IEBN:实例增强的批量归一化——Batch噪声的一种自适应正则化器
摘要
批量归一化(BN)通过一批图像的统计数据对输入图像的特征进行归一化,因此BN会将噪声带到训练损失的梯度。已有的研究表明,噪声对深度神经网络的优化和泛化能力有重要影响,但噪声过大会损害网络的性能。本文提出了一个新的观点,即自注意机制可以通过增强实例信息来调节噪声,从而获得更好的正则化效果。因此,我们提出了一种基于注意力的BN,称为实例增强批量归一化(IEBN),它通过一个简单的线性变换来重新校准每个通道的信息。即使在训练过程中存在两种噪声攻击,IEBN仍具有良好的噪声调节和稳定网络训练的能力,从而提高泛化能力。最后,对于不同的网络结构和基准数据集,IEBN在图像分类任务中仅以轻微的参数增量优于BN。
1. IEBN
本文主要关注两种由SGD和BN引起噪声:
- 近似噪声(Estimation Noise):BN使用批量数据的均值和方差来代表整体;SGD使用批损失来近似整个数据集损失
- 批噪声(Batch Noise):在前向传播时会通过BN将批信息引入到数据中,反向传播的梯度也会受批信息的干扰
由之前的论文可知:模型需要适当的噪声,适量的近似噪声可以用作参数的正则化,同时也可以避免模型陷入局部最优或鞍点。

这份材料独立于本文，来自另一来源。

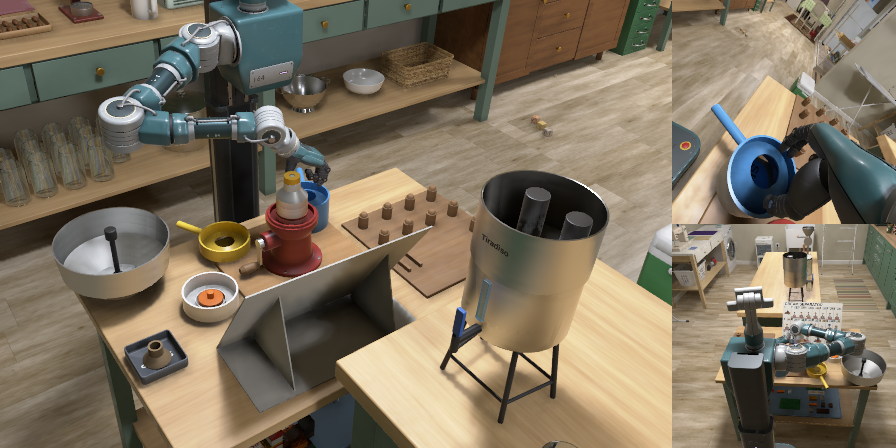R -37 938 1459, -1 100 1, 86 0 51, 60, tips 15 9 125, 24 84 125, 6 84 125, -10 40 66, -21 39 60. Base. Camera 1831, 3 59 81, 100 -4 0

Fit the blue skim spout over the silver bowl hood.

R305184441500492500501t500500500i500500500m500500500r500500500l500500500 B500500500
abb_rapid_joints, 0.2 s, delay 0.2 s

但是噪声过大会导致损失急剧变化,从而导致优化难等问题,因此本文提出了IEBN来自适应调节噪声,具体操作如下:
- 全局池化
- 特征处理:使用两个可学习参数和Sigmoid激活函数
- 实例嵌入:对BN的缩放系数进行调制
2. 代码复现
2.1 下载并导入所需要的包
%matplotlib inline
import paddle
import paddle.fluid as fluid
import numpy as np
import matplotlib.pyplot as plt
from paddle.vision.datasets import Cifar10
from paddle.vision.transforms import Transpose
from paddle.io import Dataset, DataLoader
from paddle import nn
import paddle.nn.functional as F
import paddle.vision.transforms as transforms
import os
import matplotlib.pyplot as plt
from matplotlib.pyplot import figure
from paddle import ParamAttr
from paddle.nn.layer.norm import _BatchNormBase
2.2 创建数据集
train_tfm = transforms.Compose([
transforms.Resize((130, 130)),
transforms.RandomResizedCrop(128),
transforms.RandomHorizontalFlip(0.5),
transforms.ToTensor(),
transforms.Normalize(mean=(0.5, 0.5, 0.5), std=(0.5, 0.5, 0.5)),
])
test_tfm = transforms.Compose([
transforms.Resize((128, 128)),
transforms.ToTensor(),
transforms.Normalize(mean=(0.5, 0.5, 0.5), std=(0.5, 0.5, 0.5)),
])
paddle.vision.set_image_backend('cv2')
# 使用Cifar100数据集
train_dataset = Cifar10(data_file='data/data152754/cifar-10-python.tar.gz', mode='train', transform = train_tfm, )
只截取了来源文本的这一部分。